An engineer built a “horrendously dangerous” electro-magnetic cannon as part of an experiment to discover whether trillions of mirrors could be sent into space to protect the Earth from global warming.

Tod Todeschini assembled the four-metre long gun in the back garden of his quiet Standlake home to test an American professor’s radical theory that a 100,000 square mile sun shade could be created in space and used to deflect sun rays.

The aim would be to halt climate change.

Mr Todeschini, usually known for making medieval weapons, believed the idea was “do-able”.

The sunshade concept, developed by astronomer Prof Roger Angel, is based on the idea of creating a one kilometre gun powered by hefty electro magnets.

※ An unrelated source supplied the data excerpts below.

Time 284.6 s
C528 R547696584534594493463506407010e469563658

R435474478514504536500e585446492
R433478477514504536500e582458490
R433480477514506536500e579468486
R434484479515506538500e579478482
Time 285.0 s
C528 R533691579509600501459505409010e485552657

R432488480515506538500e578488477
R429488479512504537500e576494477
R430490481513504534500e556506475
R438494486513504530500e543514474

Prof Angel believed a bigger gun could be built to deliver 800,000 mirrors into space every five minutes.

The mirrors would link up in space to deflect the sun’s rays.

Mr Todeschini was commissioned to produce a scaled down, but highly-powered prototype of the weapon, which wielded enough power to boil 44,000 kettles.

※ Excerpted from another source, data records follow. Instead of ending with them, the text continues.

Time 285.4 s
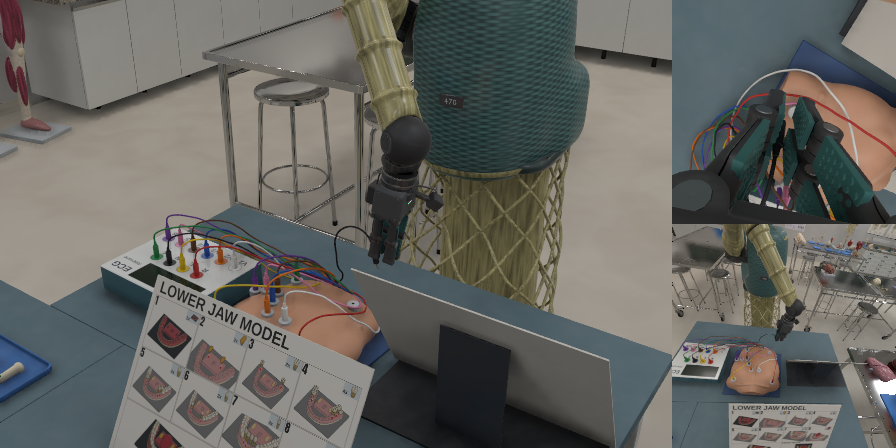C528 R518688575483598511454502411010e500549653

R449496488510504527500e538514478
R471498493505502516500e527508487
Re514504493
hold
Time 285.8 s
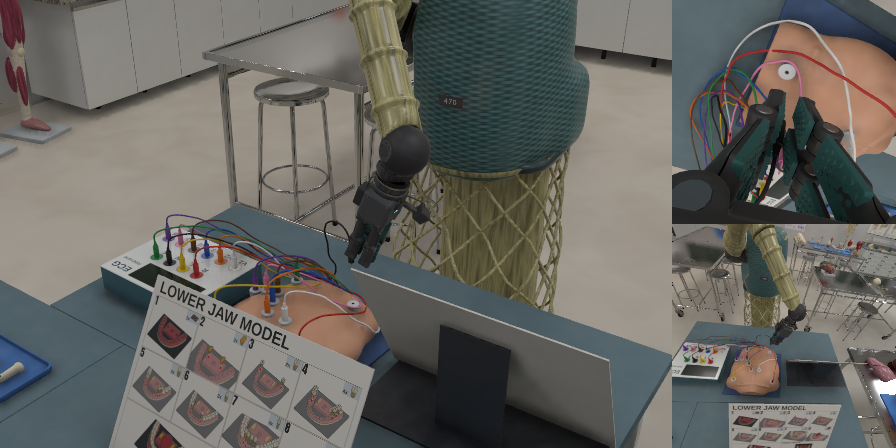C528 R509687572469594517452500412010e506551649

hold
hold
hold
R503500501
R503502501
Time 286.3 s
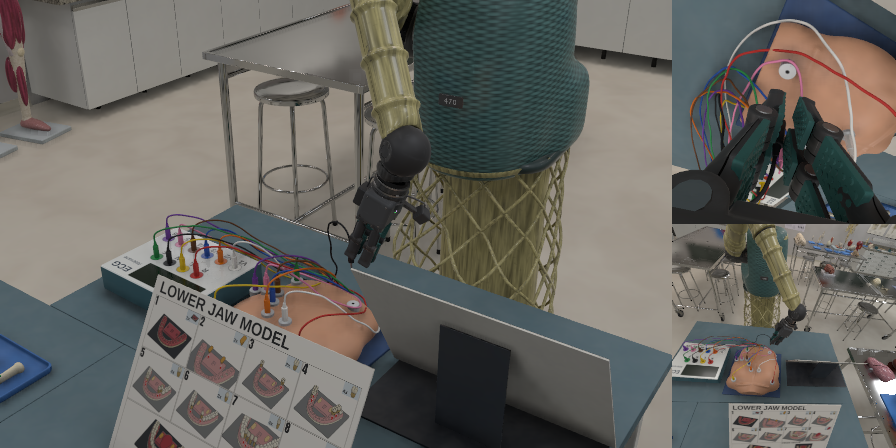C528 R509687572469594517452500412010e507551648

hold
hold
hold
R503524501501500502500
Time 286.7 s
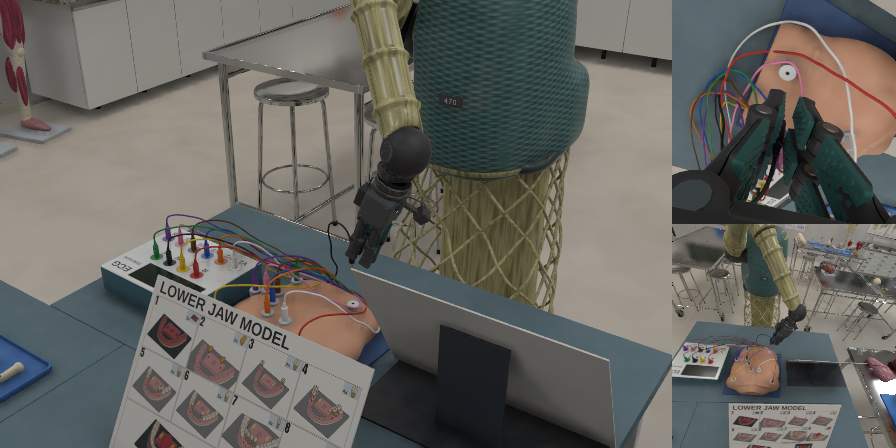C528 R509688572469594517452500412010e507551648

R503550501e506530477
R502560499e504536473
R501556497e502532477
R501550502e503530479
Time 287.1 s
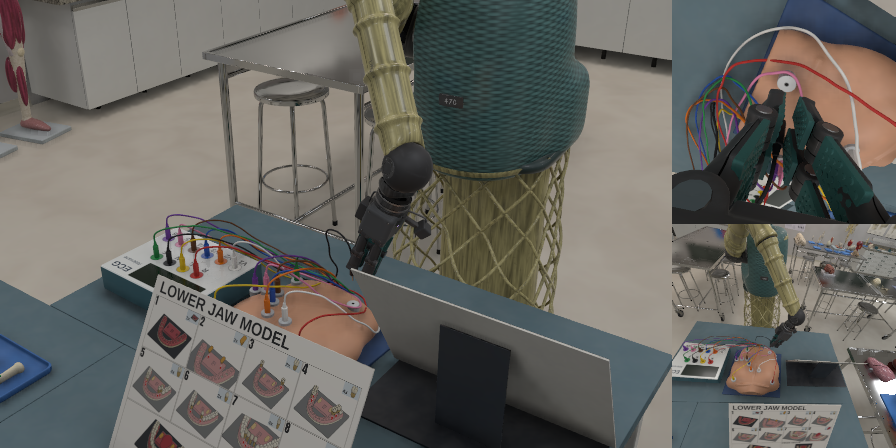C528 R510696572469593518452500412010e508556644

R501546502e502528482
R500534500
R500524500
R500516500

It also packed enough punch to shoot an object from zero to 100 mph over a space of just two inches.

It took Mr Todeschini five weeks to construct the weapon, which will be shown in action in a TV documentary at the weekend.

However, its devastating power meant it had to be decommissioned for safety reasons as soon as filming finished.

The weapon, which weighed half a tonne, was fired about 20 times over three days of filming in December 2007.

After the test-firing on a farm in Besselsleigh, it was shipped off to the United States to fire mirrors in a desert next to Lost Dutchman’s Mountain, in Phoenix, Arizona.

Mr Todeschini admitted he did not enjoy taking his life in his hands when working with the cannon.

He said: “The gun was horrendously dangerous. This was the first gun I’d ever built.

“I knew I could put it together safely but at the end of it all I didn’t know what I was going to get.

“It was immensely dangerous. I was attempting to build a gun to produce 1,500 g of force but it ended up creating about 10,000 g and we had to turn the power down.

“The main danger was electrocution.

“If you were working with normal levels of electricity you could get a shock and be fine, but if you got a shock off this you would be dead – no question.”

It was a case of being transported from the Middle Ages to the space age for Mr Todeschini, whose main job is making medieval crossbows, swords and axes.However, the TV engineer, who has worked on Channel Four show Scrapheap Challenge, is used to building unusual contraptions in short time frames.

Mr Todeschini said: “I think putting the mirrors in space is do-able if enough money is thrown at it.

“The guns needed to fire the mirrors would be much smaller than the Large Hadron Collider so it shows that these kind of projects are possible.”

Viewers will be able to see Mr Todeschini’s gun in action when Ways to Save the Planet airs on the Discovery Channel on Sunday at 7pm.